Mantenho a câmara fixa e espero que Nuno Melo não se lembre de olhar para trás de si. Ter-me-ia reconhecido (fui candidato do PPM ao Parlamento Europeu em 2009, quando ele e Paulo Rangel, os dois da AD que não foi feita na altura, eram os candidatos dos CDS e PSD. Cobri ainda a comissão de Camarate que Nuno Melo presidiu. A propósito, Nuno, vais pedir os documentos norte-americanos que ainda estão por divulgar ou preferes levar-nos para a III Guerra Mundial?
Acompanho com o telemóvel, discretamente, a entrada de ambos no bar. Num último momento, o ministro fica de lado e é possível identificar ambos. Nuno Melo leva o almirante pelo braço e aponta, ainda à entrada do bar, para o piso de cima. Percebo então que terá sido ele o responsável pela escolha do local. Está a explicar ao almirante onde se vão sentar.

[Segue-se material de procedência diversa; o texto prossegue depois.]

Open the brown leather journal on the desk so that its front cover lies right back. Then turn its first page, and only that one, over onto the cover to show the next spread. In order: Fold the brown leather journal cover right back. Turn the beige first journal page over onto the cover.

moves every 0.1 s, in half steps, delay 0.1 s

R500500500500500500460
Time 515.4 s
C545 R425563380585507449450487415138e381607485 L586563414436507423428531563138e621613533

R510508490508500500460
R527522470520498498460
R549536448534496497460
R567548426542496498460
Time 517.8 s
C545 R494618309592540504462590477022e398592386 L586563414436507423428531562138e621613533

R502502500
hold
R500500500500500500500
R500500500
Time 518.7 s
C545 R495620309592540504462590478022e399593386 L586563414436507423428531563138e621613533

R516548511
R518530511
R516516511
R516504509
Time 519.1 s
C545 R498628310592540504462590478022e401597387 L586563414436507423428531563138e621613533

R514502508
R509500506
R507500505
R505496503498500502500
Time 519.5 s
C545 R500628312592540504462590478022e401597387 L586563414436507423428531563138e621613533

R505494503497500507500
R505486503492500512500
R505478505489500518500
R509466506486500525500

(Marcar um encontro com um almirante para a Avenida Sacadura Cabral tem o seu quê de interessante: apesar da associação imediata à Aviação, é preciso lembrar que se tratava de um oficial da Marinha e o raid aéreo de 1922 nunca teria sido possível sem o apoio daquele ramo das Forças Armadas. E se juntarmos a isso o facto de ter sido um antepassado de um antigo líder do CDS e também putativo candidato a candidato a Presidente da República, tudo isso aumenta as possíveis especulações em relação à escolha do local para uma cimeira deste nível).

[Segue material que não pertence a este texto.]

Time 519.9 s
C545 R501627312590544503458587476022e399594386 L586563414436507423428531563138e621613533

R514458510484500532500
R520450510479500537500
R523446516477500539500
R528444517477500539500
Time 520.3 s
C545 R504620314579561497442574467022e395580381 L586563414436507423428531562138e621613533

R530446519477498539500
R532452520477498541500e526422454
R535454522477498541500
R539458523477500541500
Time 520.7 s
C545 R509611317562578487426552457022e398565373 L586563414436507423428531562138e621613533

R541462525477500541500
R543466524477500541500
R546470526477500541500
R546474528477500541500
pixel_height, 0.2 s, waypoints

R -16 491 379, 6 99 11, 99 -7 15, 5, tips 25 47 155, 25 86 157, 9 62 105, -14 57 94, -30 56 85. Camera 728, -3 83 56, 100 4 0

A esplanada está cheia, mas mais ninguém se parece preocupar. Não vejo ninguém a ligar para jornais ou a fotografar. Parece que fui mesmo único a registar o encontro. E sei que isso vai causar furor. Sem o trabalho jornalístico, sem as imagens que o comprovassem, qualquer informação que viesse a público referindo que ambos tiveram um encontro nocturno num bar, seria apenas um rumor. Nunca uma notícia.
Assim que reuni as imagens do vídeo de 20 segundos, pensei: “O que farei com esta espada?”. Liguei então para o Pedro Almeida Vieira, do PÁGINA UM – porquê para ele e não outro jornal? Simples: o PÁGINA UM também é o “meu” jornal e o Pedro é o director de jornal que mais vezes liga para mim do que qualquer outro director do País. Por isso, é dele que me lembro primeiro sempre que tenho uma notícia. A segunda hipótese seria o director do Tal&Qual, mas não o quis incomodar àquela hora tardia, pois a edição da semana já tinha fechado.
O Pedro percebeu o valor do material que tinha nas mãos e sabia que não se podia guardar a informação para mais tarde. Era preciso agir na hora. Começou a preparar o texto, que foi publicado ainda o encontro não tinha terminado. Pedi para não assinar as fotos. Ainda. Não queria matar o mensageiro antes da mensagem circular.
Saí da esplanada antes de Nuno Melo e Gouveia e Melo terminarem o encontro. Poderia ter esperado por eles e confrontá-los à saída? Claro que sim, mas como não gosto que me mintam, resolvi deixá-los nas suas conspirações nocturnas.
Já tinha feito o meu trabalho. Agora, outros que fizessem o seu.